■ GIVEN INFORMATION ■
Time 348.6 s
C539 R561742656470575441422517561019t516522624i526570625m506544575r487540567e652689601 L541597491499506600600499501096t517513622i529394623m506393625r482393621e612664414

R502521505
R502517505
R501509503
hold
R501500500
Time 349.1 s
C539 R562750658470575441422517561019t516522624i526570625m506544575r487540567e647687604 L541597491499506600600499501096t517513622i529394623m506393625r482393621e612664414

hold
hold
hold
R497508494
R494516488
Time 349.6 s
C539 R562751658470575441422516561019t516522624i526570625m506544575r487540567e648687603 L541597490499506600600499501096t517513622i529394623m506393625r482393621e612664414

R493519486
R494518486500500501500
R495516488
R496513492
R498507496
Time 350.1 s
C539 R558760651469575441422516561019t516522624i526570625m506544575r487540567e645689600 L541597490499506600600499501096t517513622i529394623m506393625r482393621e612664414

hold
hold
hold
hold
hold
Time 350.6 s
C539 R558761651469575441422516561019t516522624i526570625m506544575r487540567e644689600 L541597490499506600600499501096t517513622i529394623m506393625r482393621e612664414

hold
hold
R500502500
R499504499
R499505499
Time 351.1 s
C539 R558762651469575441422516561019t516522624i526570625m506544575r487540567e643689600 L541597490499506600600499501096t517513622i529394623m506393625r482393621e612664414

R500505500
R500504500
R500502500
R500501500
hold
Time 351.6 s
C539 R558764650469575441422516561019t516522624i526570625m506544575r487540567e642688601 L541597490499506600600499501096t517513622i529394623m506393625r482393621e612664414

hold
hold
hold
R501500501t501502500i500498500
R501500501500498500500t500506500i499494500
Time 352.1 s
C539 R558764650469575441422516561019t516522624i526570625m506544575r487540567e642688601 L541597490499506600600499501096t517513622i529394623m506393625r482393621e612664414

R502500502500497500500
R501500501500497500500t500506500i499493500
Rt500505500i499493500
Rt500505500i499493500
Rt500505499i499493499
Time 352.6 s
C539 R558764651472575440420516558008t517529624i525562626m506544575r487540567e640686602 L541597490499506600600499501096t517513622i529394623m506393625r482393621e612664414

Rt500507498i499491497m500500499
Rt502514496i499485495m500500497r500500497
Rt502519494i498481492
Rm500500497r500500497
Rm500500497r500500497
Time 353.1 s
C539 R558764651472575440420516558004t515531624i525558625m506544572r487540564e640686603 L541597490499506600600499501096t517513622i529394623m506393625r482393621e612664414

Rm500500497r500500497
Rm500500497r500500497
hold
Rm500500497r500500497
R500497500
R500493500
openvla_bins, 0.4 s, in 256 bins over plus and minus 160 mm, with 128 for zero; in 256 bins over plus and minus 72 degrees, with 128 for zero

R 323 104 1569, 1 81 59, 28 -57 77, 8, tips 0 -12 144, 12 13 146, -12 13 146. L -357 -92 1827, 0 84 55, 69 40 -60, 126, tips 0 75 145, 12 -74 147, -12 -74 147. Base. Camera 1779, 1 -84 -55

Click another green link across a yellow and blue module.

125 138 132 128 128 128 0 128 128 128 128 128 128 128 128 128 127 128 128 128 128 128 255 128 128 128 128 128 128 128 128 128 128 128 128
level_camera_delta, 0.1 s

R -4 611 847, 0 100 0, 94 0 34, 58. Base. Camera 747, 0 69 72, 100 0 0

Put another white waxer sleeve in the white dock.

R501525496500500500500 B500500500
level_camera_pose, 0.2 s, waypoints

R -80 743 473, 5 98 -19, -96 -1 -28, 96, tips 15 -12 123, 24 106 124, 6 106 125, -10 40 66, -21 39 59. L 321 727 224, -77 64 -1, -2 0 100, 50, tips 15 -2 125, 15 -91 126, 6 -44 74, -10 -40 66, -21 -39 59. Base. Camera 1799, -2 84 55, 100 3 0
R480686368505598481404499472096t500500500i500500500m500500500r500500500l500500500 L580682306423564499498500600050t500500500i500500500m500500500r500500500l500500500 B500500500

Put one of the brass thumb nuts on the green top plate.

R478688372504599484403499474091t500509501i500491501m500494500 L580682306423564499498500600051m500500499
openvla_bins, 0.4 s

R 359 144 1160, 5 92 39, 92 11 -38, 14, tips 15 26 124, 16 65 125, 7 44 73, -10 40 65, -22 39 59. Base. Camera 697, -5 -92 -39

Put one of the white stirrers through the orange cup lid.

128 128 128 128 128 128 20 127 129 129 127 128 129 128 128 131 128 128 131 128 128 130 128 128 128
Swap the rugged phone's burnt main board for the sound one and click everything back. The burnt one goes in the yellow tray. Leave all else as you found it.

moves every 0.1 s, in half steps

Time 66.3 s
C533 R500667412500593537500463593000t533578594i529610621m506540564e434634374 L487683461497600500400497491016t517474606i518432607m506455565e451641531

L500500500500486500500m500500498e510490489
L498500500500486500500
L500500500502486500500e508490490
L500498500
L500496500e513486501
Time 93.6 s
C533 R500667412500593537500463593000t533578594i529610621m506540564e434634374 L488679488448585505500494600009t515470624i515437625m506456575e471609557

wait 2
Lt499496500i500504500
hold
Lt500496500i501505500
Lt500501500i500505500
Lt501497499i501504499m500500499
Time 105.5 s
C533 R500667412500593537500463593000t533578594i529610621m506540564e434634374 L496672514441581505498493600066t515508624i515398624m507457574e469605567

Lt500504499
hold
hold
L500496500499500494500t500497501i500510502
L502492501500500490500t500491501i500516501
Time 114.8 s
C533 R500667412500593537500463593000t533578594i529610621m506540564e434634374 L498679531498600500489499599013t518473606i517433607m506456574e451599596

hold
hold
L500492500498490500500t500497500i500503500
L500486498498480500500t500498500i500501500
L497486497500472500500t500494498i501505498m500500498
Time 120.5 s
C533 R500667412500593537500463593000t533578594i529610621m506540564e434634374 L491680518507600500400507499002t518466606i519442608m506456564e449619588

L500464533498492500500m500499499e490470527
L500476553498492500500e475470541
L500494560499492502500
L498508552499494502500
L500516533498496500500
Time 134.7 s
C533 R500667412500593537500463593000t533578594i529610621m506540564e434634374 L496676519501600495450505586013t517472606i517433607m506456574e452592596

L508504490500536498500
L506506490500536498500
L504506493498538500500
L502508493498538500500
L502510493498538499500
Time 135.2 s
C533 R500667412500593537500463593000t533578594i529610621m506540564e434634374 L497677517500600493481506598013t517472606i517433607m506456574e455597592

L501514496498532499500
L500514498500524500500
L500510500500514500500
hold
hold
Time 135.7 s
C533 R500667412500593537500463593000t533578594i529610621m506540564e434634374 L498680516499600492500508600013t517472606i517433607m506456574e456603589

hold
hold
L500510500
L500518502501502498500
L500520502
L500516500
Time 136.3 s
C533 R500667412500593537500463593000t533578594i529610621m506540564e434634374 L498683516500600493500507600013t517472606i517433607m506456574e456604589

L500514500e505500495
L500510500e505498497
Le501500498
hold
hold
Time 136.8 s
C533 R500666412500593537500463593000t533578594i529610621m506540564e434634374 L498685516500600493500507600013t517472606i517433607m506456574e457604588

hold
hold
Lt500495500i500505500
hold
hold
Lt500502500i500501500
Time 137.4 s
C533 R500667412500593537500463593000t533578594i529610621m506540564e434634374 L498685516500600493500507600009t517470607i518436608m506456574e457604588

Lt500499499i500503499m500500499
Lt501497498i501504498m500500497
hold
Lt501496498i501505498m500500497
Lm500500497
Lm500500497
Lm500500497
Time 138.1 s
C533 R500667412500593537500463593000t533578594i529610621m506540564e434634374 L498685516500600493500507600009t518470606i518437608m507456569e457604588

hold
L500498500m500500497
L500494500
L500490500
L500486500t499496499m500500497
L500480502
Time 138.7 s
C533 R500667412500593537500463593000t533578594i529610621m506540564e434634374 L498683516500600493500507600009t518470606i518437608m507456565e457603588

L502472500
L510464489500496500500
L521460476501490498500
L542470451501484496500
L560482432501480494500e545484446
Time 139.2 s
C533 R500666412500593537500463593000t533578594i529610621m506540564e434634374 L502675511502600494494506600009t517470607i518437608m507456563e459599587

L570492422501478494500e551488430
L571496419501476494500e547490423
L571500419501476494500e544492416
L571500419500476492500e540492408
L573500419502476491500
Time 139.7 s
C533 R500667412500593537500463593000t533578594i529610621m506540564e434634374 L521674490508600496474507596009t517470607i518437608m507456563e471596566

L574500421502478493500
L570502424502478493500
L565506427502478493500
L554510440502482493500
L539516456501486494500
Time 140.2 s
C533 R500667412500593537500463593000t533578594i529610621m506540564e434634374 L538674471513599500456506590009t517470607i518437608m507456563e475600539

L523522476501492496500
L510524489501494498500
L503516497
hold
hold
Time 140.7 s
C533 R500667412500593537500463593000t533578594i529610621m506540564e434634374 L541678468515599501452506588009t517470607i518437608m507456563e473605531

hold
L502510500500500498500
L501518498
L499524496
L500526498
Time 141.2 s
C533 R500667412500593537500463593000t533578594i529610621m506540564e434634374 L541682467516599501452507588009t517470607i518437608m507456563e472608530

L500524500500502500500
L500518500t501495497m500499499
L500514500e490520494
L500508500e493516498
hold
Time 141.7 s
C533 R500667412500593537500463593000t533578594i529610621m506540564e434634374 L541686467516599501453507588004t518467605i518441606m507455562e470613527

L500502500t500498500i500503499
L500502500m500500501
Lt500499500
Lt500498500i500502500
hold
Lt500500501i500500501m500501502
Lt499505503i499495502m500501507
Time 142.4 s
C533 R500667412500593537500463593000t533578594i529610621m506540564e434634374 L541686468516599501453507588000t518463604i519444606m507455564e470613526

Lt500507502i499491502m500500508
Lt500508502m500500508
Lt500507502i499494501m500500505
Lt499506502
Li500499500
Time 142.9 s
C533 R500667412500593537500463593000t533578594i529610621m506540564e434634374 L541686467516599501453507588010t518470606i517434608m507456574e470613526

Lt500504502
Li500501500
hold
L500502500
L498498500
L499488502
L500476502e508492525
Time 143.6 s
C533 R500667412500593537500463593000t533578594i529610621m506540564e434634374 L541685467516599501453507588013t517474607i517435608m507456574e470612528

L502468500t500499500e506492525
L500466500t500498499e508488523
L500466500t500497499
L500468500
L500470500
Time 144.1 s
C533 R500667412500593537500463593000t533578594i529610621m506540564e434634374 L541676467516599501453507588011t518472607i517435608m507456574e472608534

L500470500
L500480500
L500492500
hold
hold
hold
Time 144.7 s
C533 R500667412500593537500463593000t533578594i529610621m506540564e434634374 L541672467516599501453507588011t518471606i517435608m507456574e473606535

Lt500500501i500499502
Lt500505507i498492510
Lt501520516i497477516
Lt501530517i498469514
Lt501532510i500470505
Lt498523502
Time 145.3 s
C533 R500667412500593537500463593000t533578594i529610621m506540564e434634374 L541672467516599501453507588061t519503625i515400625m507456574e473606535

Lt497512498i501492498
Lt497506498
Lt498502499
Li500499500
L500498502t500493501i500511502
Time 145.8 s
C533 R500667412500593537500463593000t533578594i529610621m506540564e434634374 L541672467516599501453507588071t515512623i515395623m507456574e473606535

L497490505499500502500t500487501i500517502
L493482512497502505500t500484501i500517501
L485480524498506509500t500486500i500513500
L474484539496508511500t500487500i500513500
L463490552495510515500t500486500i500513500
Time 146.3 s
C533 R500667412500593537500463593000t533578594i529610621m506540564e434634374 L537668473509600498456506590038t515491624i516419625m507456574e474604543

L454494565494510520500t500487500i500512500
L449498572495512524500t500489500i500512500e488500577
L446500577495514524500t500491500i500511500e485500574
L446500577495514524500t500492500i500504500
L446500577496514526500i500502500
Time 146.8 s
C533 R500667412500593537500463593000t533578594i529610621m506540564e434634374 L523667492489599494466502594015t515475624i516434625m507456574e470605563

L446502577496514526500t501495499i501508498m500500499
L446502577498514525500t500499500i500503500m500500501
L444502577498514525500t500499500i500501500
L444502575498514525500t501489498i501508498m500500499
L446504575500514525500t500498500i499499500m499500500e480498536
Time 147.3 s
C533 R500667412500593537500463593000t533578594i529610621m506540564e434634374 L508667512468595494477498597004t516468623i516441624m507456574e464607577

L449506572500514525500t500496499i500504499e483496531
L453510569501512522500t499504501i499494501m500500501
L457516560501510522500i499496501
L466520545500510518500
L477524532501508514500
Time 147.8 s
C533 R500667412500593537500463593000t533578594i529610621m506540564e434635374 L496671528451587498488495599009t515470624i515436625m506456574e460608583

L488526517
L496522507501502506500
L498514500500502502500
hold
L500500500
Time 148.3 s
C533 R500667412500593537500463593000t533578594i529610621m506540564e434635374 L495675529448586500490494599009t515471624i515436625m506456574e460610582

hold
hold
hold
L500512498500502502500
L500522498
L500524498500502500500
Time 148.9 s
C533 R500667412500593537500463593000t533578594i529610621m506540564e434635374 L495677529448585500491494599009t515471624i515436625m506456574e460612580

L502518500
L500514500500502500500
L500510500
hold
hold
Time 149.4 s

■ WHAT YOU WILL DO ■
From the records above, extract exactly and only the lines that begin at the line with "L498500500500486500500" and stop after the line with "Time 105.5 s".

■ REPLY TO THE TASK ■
L498500500500486500500
L500500500502486500500e508490490
L500498500
L500496500e513486501
Time 93.6 s
C533 R500667412500593537500463593000t533578594i529610621m506540564e434634374 L488679488448585505500494600009t515470624i515437625m506456575e471609557

wait 2
Lt499496500i500504500
hold
Lt500496500i501505500
Lt500501500i500505500
Lt501497499i501504499m500500499
Time 105.5 s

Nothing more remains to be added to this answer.